ANUBIZ LOCKER is a type of ransomware that encrypts all the files on a computer until the user pays a ransom. Files encrypted by ANUBIZ LOCKER will have a .lom extension appended at the end of the file name. ANUBIZ LOCKER is delivered through a Win32 EXE file and has been spotted inside the following files and processes: ['e_win.e']
Once installed, ANUBIZ LOCKER will display a notification informing the user that their files have been encrypted and demanding a ransom in order to decrypt them. To make payment, the user is directed to a web page where they can enter the ransom amount and select a payment method. Once payment is made, ANUBIZ LOCKER will release the user's files, although they may still have to pay the ransom again to remove the malware.
What is Ransomware?
Ransomware is a form of malware that encrypts a victim's files and holds them hostage until the victim pays a ransom to the malware authors.
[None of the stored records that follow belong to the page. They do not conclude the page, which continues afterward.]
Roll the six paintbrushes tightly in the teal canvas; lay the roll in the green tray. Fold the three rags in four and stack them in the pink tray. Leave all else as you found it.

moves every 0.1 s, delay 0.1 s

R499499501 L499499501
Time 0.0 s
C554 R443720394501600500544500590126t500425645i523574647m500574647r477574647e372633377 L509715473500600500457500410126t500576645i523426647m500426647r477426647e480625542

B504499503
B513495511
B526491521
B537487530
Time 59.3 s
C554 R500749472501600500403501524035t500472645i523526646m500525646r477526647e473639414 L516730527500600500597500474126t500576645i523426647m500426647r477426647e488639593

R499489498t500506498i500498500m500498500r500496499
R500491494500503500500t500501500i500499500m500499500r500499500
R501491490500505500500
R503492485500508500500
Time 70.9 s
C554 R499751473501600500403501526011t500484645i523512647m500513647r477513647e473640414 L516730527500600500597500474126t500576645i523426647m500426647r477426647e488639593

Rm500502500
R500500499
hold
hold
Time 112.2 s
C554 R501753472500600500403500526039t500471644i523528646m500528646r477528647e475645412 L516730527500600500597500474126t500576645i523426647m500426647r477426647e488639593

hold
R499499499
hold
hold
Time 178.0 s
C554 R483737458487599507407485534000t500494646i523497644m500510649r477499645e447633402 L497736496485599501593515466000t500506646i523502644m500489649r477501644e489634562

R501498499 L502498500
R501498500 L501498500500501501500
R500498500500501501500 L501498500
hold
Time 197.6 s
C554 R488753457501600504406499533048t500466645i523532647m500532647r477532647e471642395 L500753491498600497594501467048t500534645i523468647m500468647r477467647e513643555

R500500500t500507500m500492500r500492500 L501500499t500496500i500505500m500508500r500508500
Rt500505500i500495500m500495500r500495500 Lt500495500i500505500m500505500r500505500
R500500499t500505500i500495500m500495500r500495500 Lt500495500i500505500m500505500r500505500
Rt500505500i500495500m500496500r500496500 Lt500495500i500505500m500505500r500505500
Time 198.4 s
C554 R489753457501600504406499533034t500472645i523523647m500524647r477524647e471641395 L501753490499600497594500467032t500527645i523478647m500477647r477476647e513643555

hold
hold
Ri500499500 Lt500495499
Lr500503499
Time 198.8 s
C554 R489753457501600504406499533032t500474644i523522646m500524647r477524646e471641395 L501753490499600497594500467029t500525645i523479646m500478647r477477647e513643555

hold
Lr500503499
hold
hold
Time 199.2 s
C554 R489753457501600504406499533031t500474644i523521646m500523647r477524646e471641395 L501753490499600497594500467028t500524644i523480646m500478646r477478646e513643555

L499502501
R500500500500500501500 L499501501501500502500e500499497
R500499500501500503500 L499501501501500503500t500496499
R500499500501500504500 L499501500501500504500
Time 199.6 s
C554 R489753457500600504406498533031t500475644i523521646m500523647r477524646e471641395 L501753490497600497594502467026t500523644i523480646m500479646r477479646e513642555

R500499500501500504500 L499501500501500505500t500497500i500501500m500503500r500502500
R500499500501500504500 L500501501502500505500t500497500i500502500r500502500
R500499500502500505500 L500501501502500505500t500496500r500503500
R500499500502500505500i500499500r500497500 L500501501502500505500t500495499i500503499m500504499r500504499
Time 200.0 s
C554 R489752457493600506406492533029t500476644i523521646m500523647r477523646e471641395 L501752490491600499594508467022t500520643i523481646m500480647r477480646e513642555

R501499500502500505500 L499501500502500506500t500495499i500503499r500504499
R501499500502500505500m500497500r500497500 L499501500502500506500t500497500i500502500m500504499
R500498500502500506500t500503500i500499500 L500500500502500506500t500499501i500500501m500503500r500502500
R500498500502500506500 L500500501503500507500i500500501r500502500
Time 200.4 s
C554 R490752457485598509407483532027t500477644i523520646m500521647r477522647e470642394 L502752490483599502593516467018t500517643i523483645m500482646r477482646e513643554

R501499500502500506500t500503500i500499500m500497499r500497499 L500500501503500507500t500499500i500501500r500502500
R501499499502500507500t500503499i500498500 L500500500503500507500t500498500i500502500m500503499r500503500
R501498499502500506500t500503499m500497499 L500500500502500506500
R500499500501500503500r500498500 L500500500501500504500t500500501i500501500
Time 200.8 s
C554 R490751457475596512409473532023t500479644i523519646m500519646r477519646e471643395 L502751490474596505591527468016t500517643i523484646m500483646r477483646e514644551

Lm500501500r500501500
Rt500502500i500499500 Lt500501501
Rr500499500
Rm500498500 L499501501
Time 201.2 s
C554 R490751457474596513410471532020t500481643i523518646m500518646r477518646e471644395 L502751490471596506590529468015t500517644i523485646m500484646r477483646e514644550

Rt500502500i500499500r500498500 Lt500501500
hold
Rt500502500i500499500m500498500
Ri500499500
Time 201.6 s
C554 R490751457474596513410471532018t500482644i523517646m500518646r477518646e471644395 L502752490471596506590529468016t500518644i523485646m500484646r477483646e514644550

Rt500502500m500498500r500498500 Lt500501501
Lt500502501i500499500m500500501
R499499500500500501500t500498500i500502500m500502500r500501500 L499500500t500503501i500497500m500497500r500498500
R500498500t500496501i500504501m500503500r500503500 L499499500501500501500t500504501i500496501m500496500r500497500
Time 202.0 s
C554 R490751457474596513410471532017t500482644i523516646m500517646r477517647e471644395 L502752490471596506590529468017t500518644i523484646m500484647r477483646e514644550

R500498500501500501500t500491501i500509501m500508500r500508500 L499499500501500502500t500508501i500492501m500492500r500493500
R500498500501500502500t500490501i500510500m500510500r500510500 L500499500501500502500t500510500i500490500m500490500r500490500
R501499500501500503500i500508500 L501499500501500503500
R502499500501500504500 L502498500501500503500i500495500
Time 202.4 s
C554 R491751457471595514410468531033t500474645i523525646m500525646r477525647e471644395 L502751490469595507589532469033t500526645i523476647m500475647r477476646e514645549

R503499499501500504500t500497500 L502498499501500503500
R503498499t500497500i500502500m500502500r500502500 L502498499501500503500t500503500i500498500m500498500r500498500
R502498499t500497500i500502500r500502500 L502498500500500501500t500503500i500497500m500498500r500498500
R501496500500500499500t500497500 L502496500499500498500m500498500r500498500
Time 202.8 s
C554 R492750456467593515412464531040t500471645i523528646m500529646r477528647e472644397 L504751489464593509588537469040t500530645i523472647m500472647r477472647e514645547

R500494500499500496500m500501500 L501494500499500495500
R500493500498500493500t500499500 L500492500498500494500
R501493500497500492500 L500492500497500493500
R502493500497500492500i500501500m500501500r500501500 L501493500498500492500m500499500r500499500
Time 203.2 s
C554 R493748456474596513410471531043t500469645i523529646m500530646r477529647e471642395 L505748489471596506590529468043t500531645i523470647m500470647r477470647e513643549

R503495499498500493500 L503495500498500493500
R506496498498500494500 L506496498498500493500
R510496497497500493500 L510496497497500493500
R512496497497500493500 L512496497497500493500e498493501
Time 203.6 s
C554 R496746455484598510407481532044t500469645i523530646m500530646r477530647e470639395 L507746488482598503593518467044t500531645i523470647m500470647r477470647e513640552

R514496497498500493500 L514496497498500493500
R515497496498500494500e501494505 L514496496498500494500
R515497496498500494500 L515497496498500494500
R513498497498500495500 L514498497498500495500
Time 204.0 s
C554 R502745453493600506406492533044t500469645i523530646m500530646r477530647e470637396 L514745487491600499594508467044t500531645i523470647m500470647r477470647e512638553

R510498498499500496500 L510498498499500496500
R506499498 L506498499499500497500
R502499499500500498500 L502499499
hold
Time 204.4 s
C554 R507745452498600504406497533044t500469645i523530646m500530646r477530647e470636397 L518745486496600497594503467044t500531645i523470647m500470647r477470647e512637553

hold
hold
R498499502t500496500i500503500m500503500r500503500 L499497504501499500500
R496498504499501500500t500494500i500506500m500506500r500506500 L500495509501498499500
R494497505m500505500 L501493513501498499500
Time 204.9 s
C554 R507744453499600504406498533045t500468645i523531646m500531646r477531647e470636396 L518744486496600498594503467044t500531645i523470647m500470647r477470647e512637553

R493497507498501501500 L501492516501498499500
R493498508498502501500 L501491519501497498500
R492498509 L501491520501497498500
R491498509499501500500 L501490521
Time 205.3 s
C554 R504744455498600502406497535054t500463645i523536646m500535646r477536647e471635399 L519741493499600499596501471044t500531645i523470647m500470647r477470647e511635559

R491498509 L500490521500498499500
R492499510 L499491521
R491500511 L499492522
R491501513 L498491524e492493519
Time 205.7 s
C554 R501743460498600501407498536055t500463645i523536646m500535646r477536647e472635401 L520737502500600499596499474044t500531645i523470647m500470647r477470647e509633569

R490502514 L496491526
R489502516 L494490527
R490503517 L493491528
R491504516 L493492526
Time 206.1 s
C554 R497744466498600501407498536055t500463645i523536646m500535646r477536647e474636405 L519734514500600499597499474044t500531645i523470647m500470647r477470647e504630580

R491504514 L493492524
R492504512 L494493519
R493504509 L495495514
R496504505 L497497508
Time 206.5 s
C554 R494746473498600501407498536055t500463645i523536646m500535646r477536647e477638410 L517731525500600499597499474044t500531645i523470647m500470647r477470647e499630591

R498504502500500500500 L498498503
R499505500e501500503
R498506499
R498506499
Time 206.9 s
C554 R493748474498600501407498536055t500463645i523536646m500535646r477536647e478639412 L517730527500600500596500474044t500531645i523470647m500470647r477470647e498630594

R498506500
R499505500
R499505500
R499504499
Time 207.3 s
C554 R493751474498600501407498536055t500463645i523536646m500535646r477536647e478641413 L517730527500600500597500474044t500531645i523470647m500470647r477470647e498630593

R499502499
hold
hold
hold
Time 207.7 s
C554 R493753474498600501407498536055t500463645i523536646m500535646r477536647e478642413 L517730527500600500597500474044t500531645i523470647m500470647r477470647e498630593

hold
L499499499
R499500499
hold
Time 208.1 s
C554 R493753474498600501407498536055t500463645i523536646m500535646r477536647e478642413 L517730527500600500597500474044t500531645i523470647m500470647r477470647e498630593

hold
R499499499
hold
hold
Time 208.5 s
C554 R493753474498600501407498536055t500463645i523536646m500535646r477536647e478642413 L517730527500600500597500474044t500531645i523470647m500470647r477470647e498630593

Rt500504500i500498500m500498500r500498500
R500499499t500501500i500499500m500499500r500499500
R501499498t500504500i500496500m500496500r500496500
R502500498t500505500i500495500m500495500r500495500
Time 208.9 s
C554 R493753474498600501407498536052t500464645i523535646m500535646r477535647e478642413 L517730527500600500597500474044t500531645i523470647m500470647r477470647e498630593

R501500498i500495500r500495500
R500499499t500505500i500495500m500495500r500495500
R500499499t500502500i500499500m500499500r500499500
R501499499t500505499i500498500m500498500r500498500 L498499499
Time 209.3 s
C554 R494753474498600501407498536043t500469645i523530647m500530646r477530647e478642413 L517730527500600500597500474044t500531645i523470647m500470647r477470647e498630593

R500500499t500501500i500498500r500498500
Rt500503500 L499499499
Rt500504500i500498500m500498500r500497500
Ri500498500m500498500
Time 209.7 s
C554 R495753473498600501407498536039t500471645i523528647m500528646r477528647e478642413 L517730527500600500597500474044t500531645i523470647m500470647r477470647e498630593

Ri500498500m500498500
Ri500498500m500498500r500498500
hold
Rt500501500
Typically, the victim is shown instructions for how to pay the ransom. If the victim does not pay, the victim's files remain encrypted and may be deleted.
How Does Ransomware Spread?
Ransomware is typically distributed via social engineering, spam and phishing campaigns. Hackers have also been known to distribute ransomware by exploiting security vulnerabilities in software. Hackers can also gain access to a system by infecting a legitimate website with ransomware or launching a drive-by download attack from a malicious website.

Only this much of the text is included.